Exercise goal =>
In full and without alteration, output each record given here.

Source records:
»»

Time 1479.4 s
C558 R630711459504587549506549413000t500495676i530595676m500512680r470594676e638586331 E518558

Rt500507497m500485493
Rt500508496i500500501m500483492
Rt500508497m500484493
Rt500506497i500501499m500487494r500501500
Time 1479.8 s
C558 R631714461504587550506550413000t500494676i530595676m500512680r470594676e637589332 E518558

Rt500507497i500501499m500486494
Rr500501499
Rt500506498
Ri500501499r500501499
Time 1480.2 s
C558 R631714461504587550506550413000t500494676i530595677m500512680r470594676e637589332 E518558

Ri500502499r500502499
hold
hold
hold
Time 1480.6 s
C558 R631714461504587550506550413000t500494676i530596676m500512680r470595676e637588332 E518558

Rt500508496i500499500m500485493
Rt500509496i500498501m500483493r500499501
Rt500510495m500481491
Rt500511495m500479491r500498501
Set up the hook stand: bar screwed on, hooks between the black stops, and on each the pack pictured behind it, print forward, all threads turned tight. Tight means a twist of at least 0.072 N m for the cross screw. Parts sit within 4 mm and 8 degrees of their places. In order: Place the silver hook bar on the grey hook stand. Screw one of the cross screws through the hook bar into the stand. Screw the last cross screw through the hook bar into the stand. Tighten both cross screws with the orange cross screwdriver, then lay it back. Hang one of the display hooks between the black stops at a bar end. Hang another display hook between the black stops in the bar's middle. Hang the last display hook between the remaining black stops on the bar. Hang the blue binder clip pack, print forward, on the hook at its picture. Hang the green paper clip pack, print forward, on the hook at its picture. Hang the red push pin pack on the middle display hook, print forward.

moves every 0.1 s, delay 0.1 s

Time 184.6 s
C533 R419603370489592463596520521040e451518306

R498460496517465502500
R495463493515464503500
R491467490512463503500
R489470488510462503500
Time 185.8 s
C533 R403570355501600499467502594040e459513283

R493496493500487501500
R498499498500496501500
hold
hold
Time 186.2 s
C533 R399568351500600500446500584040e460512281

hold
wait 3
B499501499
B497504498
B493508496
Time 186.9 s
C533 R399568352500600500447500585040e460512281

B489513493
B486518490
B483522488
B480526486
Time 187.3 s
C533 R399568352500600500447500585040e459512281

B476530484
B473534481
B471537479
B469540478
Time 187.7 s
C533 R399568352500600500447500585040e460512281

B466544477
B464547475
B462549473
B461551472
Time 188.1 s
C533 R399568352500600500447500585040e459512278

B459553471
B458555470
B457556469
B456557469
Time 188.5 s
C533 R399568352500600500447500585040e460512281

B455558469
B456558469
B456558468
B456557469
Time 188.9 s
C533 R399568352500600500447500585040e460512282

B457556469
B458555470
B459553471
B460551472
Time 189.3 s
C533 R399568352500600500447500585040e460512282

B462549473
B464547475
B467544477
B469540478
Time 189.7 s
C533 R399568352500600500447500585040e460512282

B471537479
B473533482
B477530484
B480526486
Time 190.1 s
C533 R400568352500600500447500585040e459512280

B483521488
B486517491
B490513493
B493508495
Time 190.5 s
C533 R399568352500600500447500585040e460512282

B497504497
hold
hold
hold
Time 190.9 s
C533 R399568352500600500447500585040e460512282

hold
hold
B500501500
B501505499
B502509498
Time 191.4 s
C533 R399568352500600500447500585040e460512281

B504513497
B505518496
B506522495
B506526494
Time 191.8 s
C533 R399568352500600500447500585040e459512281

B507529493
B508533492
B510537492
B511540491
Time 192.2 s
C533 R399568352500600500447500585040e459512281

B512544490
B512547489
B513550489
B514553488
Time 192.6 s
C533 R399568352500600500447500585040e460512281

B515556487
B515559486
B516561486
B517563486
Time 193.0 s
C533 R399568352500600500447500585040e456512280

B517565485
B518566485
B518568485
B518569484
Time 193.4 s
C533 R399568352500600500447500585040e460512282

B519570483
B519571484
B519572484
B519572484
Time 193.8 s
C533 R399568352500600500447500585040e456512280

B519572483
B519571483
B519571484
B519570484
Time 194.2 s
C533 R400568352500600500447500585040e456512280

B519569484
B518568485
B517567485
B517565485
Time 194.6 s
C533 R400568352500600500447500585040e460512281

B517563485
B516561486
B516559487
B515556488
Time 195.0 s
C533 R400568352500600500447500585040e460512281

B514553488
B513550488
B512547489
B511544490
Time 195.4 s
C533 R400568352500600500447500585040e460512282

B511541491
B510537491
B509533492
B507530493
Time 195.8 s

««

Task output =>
Time 1479.4 s
C558 R630711459504587549506549413000t500495676i530595676m500512680r470594676e638586331 E518558

Rt500507497m500485493
Rt500508496i500500501m500483492
Rt500508497m500484493
Rt500506497i500501499m500487494r500501500
Time 1479.8 s
C558 R631714461504587550506550413000t500494676i530595676m500512680r470594676e637589332 E518558

Rt500507497i500501499m500486494
Rr500501499
Rt500506498
Ri500501499r500501499
Time 1480.2 s
C558 R631714461504587550506550413000t500494676i530595677m500512680r470594676e637589332 E518558

Ri500502499r500502499
hold
hold
hold
Time 1480.6 s
C558 R631714461504587550506550413000t500494676i530596676m500512680r470595676e637588332 E518558

Rt500508496i500499500m500485493
Rt500509496i500498501m500483493r500499501
Rt500510495m500481491
Rt500511495m500479491r500498501
Set up the hook stand: bar screwed on, hooks between the black stops, and on each the pack pictured behind it, print forward, all threads turned tight. Tight means a twist of at least 0.072 N m for the cross screw. Parts sit within 4 mm and 8 degrees of their places. In order: Place the silver hook bar on the grey hook stand. Screw one of the cross screws through the hook bar into the stand. Screw the last cross screw through the hook bar into the stand. Tighten both cross screws with the orange cross screwdriver, then lay it back. Hang one of the display hooks between the black stops at a bar end. Hang another display hook between the black stops in the bar's middle. Hang the last display hook between the remaining black stops on the bar. Hang the blue binder clip pack, print forward, on the hook at its picture. Hang the green paper clip pack, print forward, on the hook at its picture. Hang the red push pin pack on the middle display hook, print forward.

moves every 0.1 s, delay 0.1 s

Time 184.6 s
C533 R419603370489592463596520521040e451518306

R498460496517465502500
R495463493515464503500
R491467490512463503500
R489470488510462503500
Time 185.8 s
C533 R403570355501600499467502594040e459513283

R493496493500487501500
R498499498500496501500
hold
hold
Time 186.2 s
C533 R399568351500600500446500584040e460512281

hold
wait 3
B499501499
B497504498
B493508496
Time 186.9 s
C533 R399568352500600500447500585040e460512281

B489513493
B486518490
B483522488
B480526486
Time 187.3 s
C533 R399568352500600500447500585040e459512281

B476530484
B473534481
B471537479
B469540478
Time 187.7 s
C533 R399568352500600500447500585040e460512281

B466544477
B464547475
B462549473
B461551472
Time 188.1 s
C533 R399568352500600500447500585040e459512278

B459553471
B458555470
B457556469
B456557469
Time 188.5 s
C533 R399568352500600500447500585040e460512281

B455558469
B456558469
B456558468
B456557469
Time 188.9 s
C533 R399568352500600500447500585040e460512282

B457556469
B458555470
B459553471
B460551472
Time 189.3 s
C533 R399568352500600500447500585040e460512282

B462549473
B464547475
B467544477
B469540478
Time 189.7 s
C533 R399568352500600500447500585040e460512282

B471537479
B473533482
B477530484
B480526486
Time 190.1 s
C533 R400568352500600500447500585040e459512280

B483521488
B486517491
B490513493
B493508495
Time 190.5 s
C533 R399568352500600500447500585040e460512282

B497504497
hold
hold
hold
Time 190.9 s
C533 R399568352500600500447500585040e460512282

hold
hold
B500501500
B501505499
B502509498
Time 191.4 s
C533 R399568352500600500447500585040e460512281

B504513497
B505518496
B506522495
B506526494
Time 191.8 s
C533 R399568352500600500447500585040e459512281

B507529493
B508533492
B510537492
B511540491
Time 192.2 s
C533 R399568352500600500447500585040e459512281

B512544490
B512547489
B513550489
B514553488
Time 192.6 s
C533 R399568352500600500447500585040e460512281

B515556487
B515559486
B516561486
B517563486
Time 193.0 s
C533 R399568352500600500447500585040e456512280

B517565485
B518566485
B518568485
B518569484
Time 193.4 s
C533 R399568352500600500447500585040e460512282

B519570483
B519571484
B519572484
B519572484
Time 193.8 s
C533 R399568352500600500447500585040e456512280

B519572483
B519571483
B519571484
B519570484
Time 194.2 s
C533 R400568352500600500447500585040e456512280

B519569484
B518568485
B517567485
B517565485
Time 194.6 s
C533 R400568352500600500447500585040e460512281

B517563485
B516561486
B516559487
B515556488
Time 195.0 s
C533 R400568352500600500447500585040e460512281

B514553488
B513550488
B512547489
B511544490
Time 195.4 s
C533 R400568352500600500447500585040e460512282

B511541491
B510537491
B509533492
B507530493
Time 195.8 s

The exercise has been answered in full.